In modern applications, its hard to argue that any of these requirements can be overlooked. But if you don't have a bursty traffic model and do not need a globally accessible service then you are not yet excluded from using a Sql database...

Sql databases still have a very good use. Leaving aside the fact that they remain largely a more stable platform due to there maturity compared with the relative youthful NoSql technologies, Sql databases make a great tool for data-mining. That is, to make use of the Sql JOIN operator across multiple tables to 'slice' the data. If you are working with a normalized schema, Sql queries provide the ability to draw conclusions from a body of data with more freedom than a document database. Document databases demand that you specify the kind of report you will want up front at design-time. With a Sql database, or at least a tool that provides a Sql type language interface, you can build up reports based on the relationships built into the tables.

By reporting in this context, I primarily mean the types of back end office reports that might be needed on a daily, weekly or monthly basis. These type of reports are largely back office type reports, that tend to grow as the business rules change. The type of reports I mean reveal insight and are built up further on top of existing tables and views.

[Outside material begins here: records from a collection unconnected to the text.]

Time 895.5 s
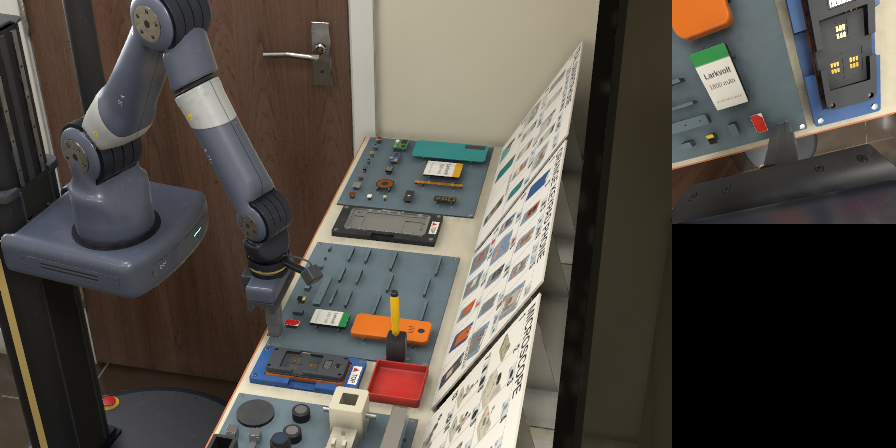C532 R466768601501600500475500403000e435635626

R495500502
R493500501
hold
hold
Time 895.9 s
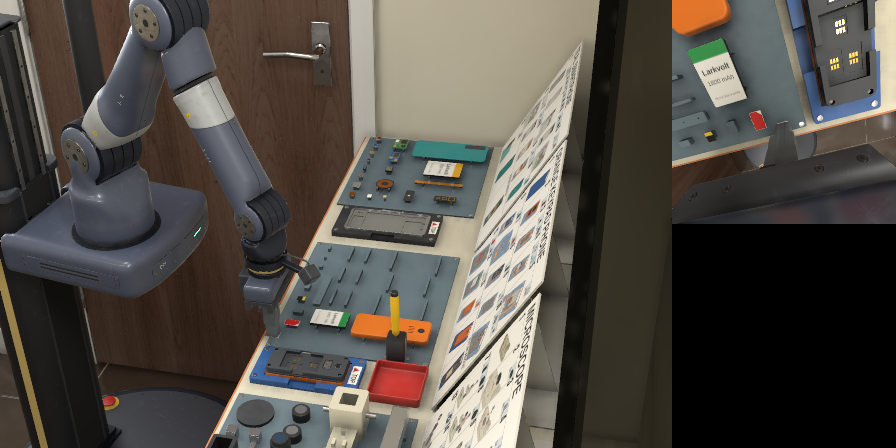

This type of gradual evolution is brought about by in-house report writers, who know the schema well. These reports take time to write, as well as time to run. But that time is acceptable because of the advantages that they lend the business.

In contrast, when lots of users need to see top level summaries of data quickly, a document database would be a much better tool for the job. Dashboards headline figures can be useful debugging as well as marketing tools, but they are not the type of reports that are suited to a Sql database. When website response time is important, do not put a report generated from a Sql database on the home page (hopefully we all learned this by now, right?!)

It is easy to get caught up in the momentum and success of the NoSql movement. But it can be difficult to tell what benefits it will bring to your application, and at what cost. Hopefully this article offers you a balanced view. Its fun to be an early adopter, but I would exercise caution before binning the old Sql reporting database in favour of the latest and greatest.